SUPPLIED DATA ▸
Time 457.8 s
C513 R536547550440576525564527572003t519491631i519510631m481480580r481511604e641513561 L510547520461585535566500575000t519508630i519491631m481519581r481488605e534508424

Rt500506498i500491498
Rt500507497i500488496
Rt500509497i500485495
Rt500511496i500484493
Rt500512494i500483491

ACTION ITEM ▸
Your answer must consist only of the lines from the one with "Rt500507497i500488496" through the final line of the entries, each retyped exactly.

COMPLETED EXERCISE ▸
Rt500507497i500488496
Rt500509497i500485495
Rt500511496i500484493
Rt500512494i500483491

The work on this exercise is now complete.